2000 sq ft? You might well be able to hit 90-100% with that eventually, assuming you like potatoes, vegetables, fruit and beans. 10% in two years sounds eminently reasonable to me.
My little Zone 9 or 10 porch, well, that likely won't hit 10% unless I work really hard at it. This summer I managed a whole two radishes, so I've a long way to go.
Try "Gaia's Garden: A Guide to Home-Scale Permaculture"
by Toby Hemenway
Also consider "The One Straw Revolution"
by Masanobu Fukuoka
If you are in a cold temperate climate (North America, especially the Northeast US and Southeast Canada), ...
then check out "Edible Forest Gardens"
by Dave Jacke
http://edibleforestgardens.com/
SCT's recommendation on Seed Savers is excellent because it will allow you to continue your garden from your own seed. You have to use open-pollinated or what are called heirloom type seeds (most commercial seeds are hybrids but you can't save their seeds because they won't produce true to whatever the hybrid was). Saving seed from your garden helps assure you of having a garden the next year.
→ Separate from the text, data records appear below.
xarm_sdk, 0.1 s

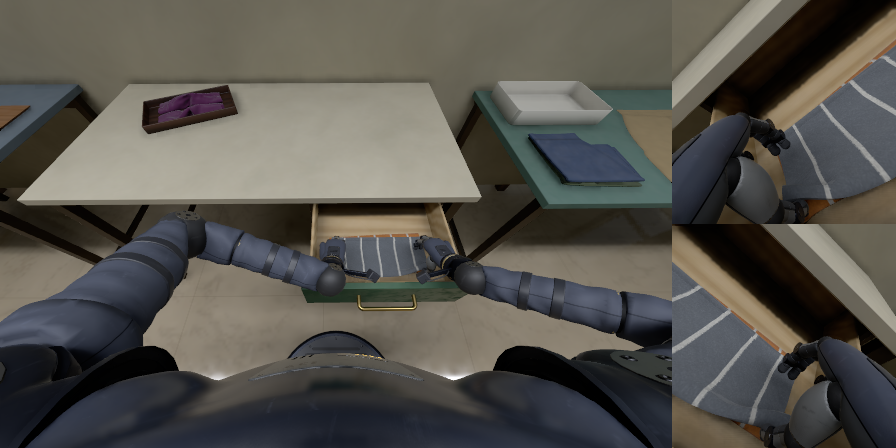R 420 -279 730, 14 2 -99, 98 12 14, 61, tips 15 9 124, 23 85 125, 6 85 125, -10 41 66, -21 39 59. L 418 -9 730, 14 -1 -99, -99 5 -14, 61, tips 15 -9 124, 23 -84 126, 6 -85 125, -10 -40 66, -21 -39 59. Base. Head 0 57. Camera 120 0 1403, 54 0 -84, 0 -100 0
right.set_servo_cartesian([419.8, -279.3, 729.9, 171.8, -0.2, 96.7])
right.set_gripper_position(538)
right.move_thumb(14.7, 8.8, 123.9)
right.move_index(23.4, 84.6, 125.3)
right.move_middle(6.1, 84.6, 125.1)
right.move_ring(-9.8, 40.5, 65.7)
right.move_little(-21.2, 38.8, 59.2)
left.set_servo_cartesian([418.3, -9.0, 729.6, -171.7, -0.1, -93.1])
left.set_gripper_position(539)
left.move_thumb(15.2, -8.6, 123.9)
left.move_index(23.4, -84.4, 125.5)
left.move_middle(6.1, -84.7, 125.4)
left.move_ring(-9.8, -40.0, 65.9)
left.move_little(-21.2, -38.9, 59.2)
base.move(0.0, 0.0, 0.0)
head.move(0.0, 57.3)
I would also recommend The Four Season Harvest by Elliot Coleman. He talks about ways to extend the harvest, to do succession plantings, mulches, etc. He also talks about plants to put in in colder weather (plants you won't find at the grocery and which will open a new eating experience). The book is also based on organic principles. Good luck, we're all learning as we go.
Fedco Seeds in Maine is a wonderful resource.
They've got organic, open pollinated, heirloom seeds of all kinds. www.fedcoseeds.com
I get all my seeds from them. Also seed potatoes, fruit trees, etc.
I just can't recommend them enough if you're in the northeast.
And yes, every year is a learning experience...
I went to the library and read some books about composting after that TOD story. "Let It Rot" turned out to be a very good and simple book on composting.